Oct 18, 2011 // By Marcus Brotherton

Cropped Zach


The elderly woman stood next to me in line at the bookstore and made googly-eyes at my son. She grinned gap-toothed at my 3-year-old, flapped her nose, and made motorboat sounds with her lips. Then she looked at me, her eyes shining.

“You’re going to have so much fun raising your son,” she said.
That wasn’t what I expected to hear. People normally look at a little kid and say, “Oh, how cute.” Or ask how old he is. But she was predicting the future. It was a blanket pronouncement from somebody who’d been there once with her own kids, I guessed—and had a ball.
I confess I don’t often see life through that grid. Even when it comes to raising my kids. Oh sure, there are fun moments. But most of the time having kids mean installing car seats, and watch out for strangers, and eat your carrots! That kind of …uh … fun.
How easy it is as leaders to place fun on the bottom rung of priorities. We’re more prone to busy ourselves with the importance of whatever needs doing. Work isn’t about fun, we’ve long since told ourselves. We need to complete a project, meet a deadline, or sell a product. And home life isn’t about fun either. Not if we’re honest. The mortgage swirls through our mind. We’ve got a car to maintain, a spouse to schedule a date with, a child to take to soccer practice.
But fun?
Last night I needed to discipline Zach. He was being zany, pushing his sister, yelling like a cutthroat pirate. I don’t remember the specifics. He’s at that wacky age where we don’t keep track of his nuttiness for long.
After I growled at him, and we got that over with, I put him in the bathtub and let him putter around with boats for awhile. Then I got him out and put jammies on him, and we sat in the old brown overstuffed chair in his room. Normally we have the same nighttime agenda: book, prayers, bed. But last night Zach was quieter than usual. He didn’t clamor for a book. Not even The Sneetches—his favorite. He simply sat on my lap and leaned close into me.
And I simply let him. I turned off the lamp and wrapped my arms around him, and we didn’t do anything except sit in quietness. Maybe twenty minutes passed. Zach’s breathing grew deeper and regular, and I knew he’d fallen asleep. When I carried him to bed, I noticed how long and angular he felt. How quickly the days with him are already passing.
You’re going to have so much fun raising your kids.
As a family leader, or any kind of a leader, will I remember that basic truth—that much of life is indeed fun, if we see it as so. And will I allow that blessed grid to become the filter for the moments of my daily life?
I tucked the blankets around my son’s chin, and crept softly out of the room.

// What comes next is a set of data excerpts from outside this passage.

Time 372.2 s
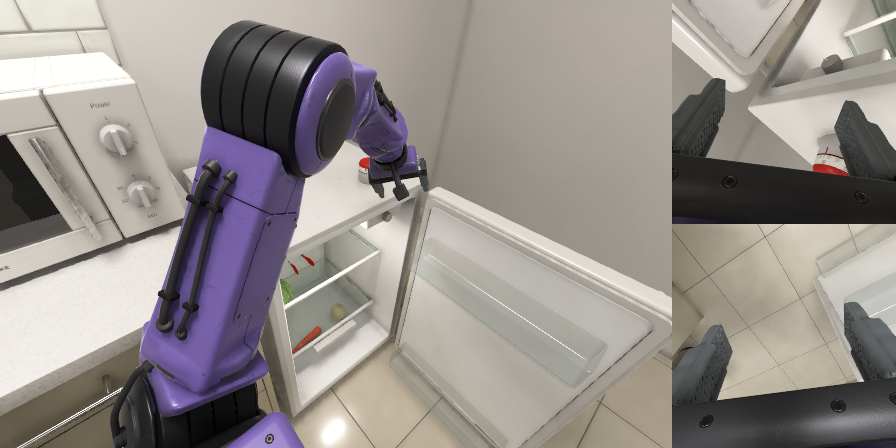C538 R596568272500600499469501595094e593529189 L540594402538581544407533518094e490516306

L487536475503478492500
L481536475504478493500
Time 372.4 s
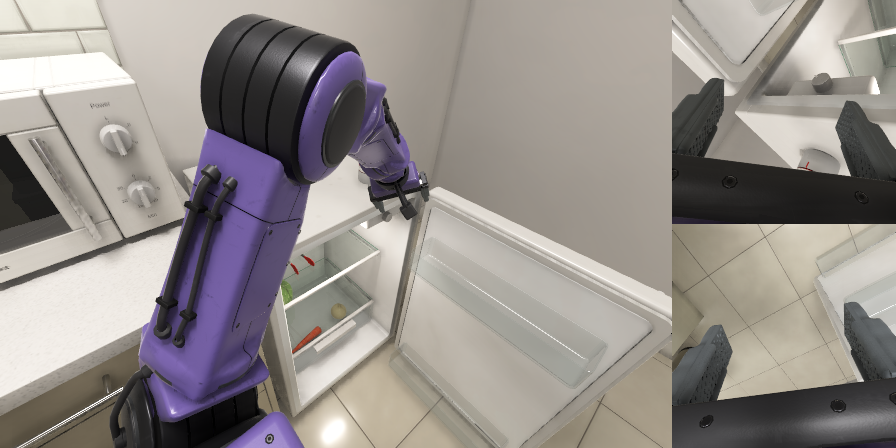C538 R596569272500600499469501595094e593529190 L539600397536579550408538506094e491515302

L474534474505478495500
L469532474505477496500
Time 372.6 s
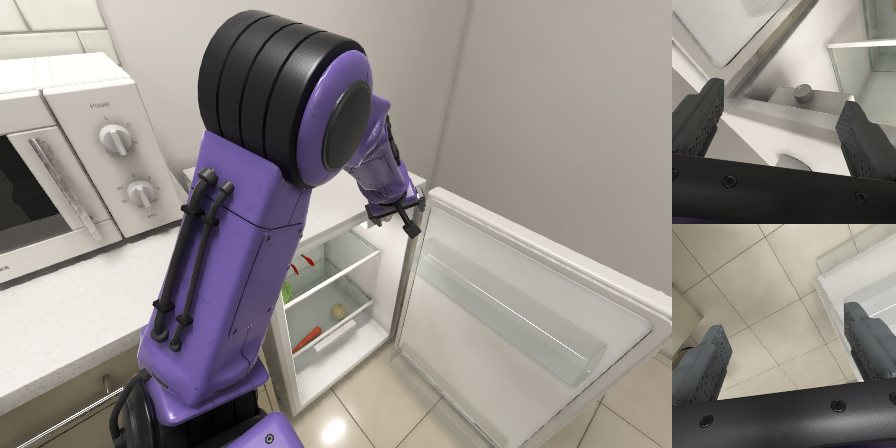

Question: Do you tend to see life as a problem to be solved, or a journey to be experienced. Explain.


Enjoy Marcus’ new novel, FEAST FOR THIEVES


  • Anonymous

    In my very limited experience (I mean, 23 years is not much), life’s full of responsibilities and “fun” just catches up occasionally. I’d be hard pressed to believe it can be scheduled and it can certainly not be demanded. But it does tend to pop up if you stop to smell the roses…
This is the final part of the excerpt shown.